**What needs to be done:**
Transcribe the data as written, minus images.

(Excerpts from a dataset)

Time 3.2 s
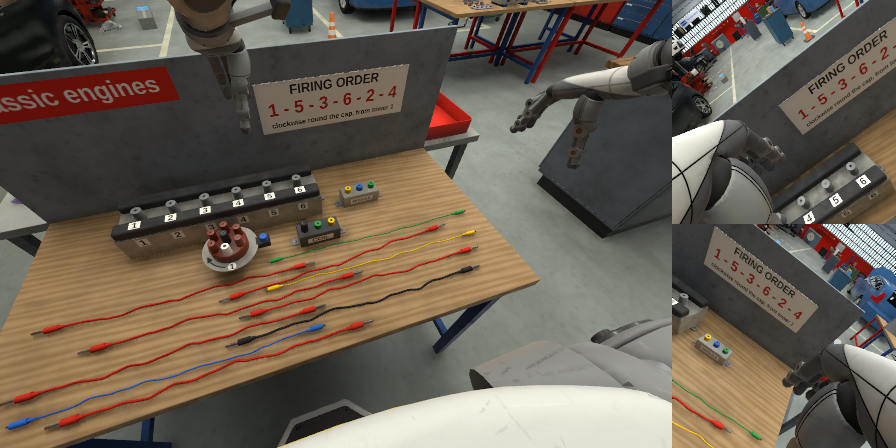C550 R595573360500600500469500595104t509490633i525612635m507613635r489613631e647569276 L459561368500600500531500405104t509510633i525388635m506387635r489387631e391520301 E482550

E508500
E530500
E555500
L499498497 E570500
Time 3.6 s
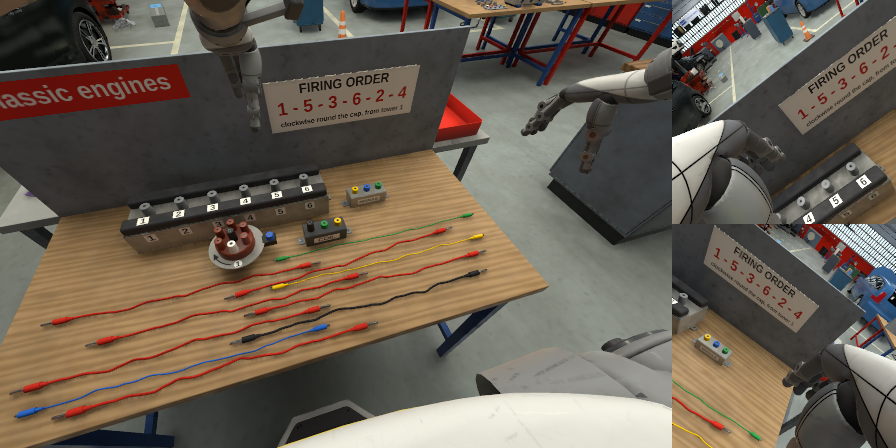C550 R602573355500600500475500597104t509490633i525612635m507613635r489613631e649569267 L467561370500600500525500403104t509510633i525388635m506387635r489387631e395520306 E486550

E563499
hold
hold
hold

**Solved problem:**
Time 3.2 s
C550 R595573360500600500469500595104t509490633i525612635m507613635r489613631e647569276 L459561368500600500531500405104t509510633i525388635m506387635r489387631e391520301 E482550

E508500
E530500
E555500
L499498497 E570500
Time 3.6 s
C550 R602573355500600500475500597104t509490633i525612635m507613635r489613631e649569267 L467561370500600500525500403104t509510633i525388635m506387635r489387631e395520306 E486550

E563499
hold
hold
hold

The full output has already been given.